The derivative of f of x is known as f prime of x. Now this function here will tell me the slope of this function at some x value. It will give me the slope of the tangent line. So derivatives are very useful for calculating rates of change. Now the third area is integration.
Integration is basically the opposite of derivatives. With integration, you're basically finding the area under the curve. Integration is very useful for calculating how much something accumulates over time. And what you need to know is that derivatives and integration, they're opposites of each other.

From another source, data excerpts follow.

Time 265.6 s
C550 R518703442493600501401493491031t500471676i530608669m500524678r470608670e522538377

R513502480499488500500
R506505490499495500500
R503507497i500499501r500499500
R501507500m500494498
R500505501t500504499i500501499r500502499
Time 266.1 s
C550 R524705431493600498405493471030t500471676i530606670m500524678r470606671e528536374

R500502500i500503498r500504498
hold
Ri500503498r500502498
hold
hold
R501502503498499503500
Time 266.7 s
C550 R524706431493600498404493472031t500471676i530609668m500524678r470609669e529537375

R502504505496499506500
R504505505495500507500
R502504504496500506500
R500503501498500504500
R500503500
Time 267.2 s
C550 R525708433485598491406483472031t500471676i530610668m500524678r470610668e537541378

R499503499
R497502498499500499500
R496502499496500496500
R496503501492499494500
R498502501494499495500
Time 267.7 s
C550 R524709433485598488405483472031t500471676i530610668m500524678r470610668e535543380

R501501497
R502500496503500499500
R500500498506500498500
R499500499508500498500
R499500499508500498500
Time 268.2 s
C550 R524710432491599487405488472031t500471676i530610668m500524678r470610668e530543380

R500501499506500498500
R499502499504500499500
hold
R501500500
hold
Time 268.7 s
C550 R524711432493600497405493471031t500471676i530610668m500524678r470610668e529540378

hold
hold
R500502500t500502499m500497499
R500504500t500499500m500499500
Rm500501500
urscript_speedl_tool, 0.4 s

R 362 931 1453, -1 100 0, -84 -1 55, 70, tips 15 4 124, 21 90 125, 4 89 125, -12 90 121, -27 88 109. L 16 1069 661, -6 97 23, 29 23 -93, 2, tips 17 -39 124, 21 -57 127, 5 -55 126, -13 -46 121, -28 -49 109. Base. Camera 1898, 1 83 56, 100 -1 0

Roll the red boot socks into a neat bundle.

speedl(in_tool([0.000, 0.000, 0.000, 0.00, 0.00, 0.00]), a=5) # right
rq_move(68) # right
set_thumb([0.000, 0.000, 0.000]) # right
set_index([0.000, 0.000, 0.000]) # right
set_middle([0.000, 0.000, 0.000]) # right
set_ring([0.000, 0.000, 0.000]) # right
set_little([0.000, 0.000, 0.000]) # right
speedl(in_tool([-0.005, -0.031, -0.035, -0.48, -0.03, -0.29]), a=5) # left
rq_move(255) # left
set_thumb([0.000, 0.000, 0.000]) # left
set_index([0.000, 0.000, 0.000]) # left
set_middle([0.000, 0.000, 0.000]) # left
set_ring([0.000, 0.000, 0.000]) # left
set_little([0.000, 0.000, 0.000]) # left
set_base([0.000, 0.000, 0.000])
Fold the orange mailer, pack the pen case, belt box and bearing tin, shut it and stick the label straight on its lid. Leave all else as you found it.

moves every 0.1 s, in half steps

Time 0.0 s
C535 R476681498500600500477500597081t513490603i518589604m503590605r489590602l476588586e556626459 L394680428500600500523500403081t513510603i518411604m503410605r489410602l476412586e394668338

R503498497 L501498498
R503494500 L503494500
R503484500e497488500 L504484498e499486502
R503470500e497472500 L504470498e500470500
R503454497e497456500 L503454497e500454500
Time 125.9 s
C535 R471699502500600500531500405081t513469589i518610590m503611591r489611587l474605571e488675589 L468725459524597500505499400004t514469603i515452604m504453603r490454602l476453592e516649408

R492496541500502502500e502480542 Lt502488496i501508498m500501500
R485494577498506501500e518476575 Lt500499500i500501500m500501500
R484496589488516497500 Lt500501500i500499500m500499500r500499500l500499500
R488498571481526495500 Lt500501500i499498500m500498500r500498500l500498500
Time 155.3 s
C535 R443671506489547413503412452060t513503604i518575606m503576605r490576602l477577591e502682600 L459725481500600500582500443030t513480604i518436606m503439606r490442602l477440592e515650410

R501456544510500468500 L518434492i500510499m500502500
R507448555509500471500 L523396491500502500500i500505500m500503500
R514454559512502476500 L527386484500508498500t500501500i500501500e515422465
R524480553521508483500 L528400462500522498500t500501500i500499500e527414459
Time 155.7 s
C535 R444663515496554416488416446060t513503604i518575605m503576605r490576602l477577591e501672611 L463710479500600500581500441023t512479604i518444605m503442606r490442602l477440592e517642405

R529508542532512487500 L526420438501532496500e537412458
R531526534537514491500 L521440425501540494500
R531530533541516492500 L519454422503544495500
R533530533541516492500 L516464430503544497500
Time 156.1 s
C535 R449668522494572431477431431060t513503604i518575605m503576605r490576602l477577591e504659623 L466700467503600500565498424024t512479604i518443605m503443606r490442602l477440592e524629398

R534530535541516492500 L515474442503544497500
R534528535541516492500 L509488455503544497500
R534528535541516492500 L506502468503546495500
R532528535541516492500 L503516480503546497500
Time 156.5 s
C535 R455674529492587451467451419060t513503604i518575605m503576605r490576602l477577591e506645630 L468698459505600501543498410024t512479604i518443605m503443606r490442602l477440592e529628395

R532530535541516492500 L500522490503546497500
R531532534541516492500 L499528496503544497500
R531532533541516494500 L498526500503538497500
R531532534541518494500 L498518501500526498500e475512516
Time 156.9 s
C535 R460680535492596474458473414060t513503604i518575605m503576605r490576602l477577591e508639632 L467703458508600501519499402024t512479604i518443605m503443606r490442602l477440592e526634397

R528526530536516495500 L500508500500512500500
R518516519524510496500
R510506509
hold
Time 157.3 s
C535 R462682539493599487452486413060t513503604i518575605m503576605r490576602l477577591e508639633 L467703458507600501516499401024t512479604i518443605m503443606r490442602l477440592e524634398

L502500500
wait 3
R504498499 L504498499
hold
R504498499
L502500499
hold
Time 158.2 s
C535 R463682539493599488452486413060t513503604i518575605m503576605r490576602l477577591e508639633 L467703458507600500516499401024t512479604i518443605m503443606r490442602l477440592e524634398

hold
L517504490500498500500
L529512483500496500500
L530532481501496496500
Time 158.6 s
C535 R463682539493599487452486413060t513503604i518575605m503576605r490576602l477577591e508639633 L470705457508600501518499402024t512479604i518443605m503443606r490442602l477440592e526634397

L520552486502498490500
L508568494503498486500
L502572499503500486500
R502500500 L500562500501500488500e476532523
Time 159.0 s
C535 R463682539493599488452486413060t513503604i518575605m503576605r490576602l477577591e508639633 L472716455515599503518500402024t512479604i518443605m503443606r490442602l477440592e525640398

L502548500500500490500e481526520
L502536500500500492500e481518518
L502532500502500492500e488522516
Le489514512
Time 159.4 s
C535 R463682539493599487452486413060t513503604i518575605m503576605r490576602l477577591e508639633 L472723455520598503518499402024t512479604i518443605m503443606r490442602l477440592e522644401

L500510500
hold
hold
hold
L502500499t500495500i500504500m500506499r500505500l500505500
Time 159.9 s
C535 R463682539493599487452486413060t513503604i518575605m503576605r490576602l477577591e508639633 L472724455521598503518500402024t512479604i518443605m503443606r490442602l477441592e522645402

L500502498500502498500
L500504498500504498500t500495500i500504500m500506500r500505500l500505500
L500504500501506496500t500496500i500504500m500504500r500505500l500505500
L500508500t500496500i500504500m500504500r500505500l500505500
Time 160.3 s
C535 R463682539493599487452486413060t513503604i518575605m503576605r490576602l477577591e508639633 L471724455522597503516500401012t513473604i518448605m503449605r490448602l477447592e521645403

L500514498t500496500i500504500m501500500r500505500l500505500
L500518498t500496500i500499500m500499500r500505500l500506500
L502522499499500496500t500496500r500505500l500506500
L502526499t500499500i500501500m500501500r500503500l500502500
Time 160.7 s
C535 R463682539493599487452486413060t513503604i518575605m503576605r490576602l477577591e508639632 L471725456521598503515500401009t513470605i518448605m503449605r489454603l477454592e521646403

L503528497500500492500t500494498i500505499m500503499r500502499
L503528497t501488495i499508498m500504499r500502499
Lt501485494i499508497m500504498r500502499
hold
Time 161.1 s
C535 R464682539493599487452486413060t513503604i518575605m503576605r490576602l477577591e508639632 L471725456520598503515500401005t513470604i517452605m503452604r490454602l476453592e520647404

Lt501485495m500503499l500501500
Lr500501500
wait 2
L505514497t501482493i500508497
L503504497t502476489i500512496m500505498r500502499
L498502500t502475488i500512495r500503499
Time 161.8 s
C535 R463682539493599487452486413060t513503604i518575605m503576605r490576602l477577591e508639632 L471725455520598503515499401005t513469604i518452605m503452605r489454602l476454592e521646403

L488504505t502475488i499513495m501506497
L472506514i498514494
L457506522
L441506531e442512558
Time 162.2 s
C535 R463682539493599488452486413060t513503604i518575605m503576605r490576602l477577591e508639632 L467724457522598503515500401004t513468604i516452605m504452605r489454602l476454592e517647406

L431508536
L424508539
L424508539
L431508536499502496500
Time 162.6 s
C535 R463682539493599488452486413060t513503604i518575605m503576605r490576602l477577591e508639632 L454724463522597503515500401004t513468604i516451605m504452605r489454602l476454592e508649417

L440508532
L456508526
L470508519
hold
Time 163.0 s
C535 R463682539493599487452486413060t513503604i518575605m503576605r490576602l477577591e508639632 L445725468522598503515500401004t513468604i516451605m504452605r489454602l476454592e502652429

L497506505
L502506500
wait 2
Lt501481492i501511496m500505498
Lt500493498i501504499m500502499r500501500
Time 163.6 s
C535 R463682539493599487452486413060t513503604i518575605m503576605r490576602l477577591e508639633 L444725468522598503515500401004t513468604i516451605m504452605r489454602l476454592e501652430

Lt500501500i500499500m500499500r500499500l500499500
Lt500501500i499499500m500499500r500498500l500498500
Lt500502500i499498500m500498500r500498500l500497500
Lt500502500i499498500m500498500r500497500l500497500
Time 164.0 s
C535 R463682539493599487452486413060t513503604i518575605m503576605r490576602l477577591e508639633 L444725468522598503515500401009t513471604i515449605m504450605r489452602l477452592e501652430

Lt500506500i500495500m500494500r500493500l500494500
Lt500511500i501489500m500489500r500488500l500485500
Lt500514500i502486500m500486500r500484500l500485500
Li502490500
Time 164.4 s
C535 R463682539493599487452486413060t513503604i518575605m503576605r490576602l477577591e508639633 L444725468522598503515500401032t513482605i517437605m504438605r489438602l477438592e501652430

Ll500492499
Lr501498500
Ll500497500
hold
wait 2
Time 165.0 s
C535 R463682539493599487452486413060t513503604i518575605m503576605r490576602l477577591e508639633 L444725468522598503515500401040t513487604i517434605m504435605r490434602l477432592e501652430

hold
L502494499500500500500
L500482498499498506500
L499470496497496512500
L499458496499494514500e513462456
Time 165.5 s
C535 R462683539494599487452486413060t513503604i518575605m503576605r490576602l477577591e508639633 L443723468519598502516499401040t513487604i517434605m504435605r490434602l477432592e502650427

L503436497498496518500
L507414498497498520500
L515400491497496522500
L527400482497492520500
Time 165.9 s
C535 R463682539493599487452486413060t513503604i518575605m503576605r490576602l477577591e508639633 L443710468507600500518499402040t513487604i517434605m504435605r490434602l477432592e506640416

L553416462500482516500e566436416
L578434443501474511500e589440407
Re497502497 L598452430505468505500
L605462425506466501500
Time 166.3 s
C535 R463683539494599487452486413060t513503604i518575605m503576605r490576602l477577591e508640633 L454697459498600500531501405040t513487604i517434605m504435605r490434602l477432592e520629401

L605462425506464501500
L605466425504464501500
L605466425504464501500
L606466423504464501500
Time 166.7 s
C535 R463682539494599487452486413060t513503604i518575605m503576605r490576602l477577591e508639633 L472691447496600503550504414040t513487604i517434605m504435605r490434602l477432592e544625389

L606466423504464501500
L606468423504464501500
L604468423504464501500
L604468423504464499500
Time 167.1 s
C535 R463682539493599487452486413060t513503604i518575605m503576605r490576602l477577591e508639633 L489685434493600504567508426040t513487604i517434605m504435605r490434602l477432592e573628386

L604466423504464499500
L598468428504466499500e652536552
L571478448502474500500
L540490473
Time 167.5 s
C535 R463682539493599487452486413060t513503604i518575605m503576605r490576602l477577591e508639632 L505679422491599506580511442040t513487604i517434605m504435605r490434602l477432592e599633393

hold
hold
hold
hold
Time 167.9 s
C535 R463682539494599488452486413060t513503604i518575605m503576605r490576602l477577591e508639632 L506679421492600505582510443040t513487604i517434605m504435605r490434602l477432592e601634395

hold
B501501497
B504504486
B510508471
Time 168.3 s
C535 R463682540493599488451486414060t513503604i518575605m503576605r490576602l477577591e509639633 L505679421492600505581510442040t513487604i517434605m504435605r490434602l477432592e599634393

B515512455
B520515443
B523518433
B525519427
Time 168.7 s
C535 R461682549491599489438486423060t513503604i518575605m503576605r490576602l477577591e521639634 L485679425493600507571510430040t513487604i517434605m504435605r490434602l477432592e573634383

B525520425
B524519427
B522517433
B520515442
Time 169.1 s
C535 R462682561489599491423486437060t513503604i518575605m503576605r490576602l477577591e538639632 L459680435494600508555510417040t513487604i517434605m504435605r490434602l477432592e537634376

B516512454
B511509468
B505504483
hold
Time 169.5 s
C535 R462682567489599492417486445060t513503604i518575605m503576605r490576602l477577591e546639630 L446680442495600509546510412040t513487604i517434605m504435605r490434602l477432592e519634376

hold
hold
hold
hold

For instance, we said that the derivative of the function f of x is equal to f prime of x. So this is the derivative of the original function f. The integral of f prime of x is f of x. So this is the antiderivative, or the integral of f prime.
So you can think of integration as finding the antiderivative. Now let's begin our discussion with limits. So let's say that f of x is x squared minus, oh that is a terrible look in 2, let me do that again. So let's say it's x squared minus 4 over x minus 2. What is f of 2? Can we evaluate the function at x equals 2?
Well let's find out. So if we plug in 2, 2 squared is 4, 4 minus 4 is 0, and 0 over 0, what is that? Well, we can't figure this thing out, so that's indeterminate.
Therefore, we can't evaluate the function at x equals 2. And so this is when limits become important. So if we can't find out the value of the function when x is 2, can we find out what the function will do as x approaches 2? So what happens when x is, let's say, 2.1? So if we were to plug in 2.1 into the function, you should get 4.1. Now what if we plug in a number that's even closer to 2?
Let's say 2.01. Well, if we do that, this will give us 4.01. So notice that as x gets closer and closer to 2, the value of the function gets closer and closer to 4. So thus, we can use a limit expression. So we could say that the limit As x approaches 2 of x squared minus 4 over x minus 2, we know it's equal to 4. But to show you work, what you need to do is factor x squared minus 4. And when you factor it using the difference of squares method, it's x plus 2 minus, I mean times x minus 2. And so we could cancel this factor.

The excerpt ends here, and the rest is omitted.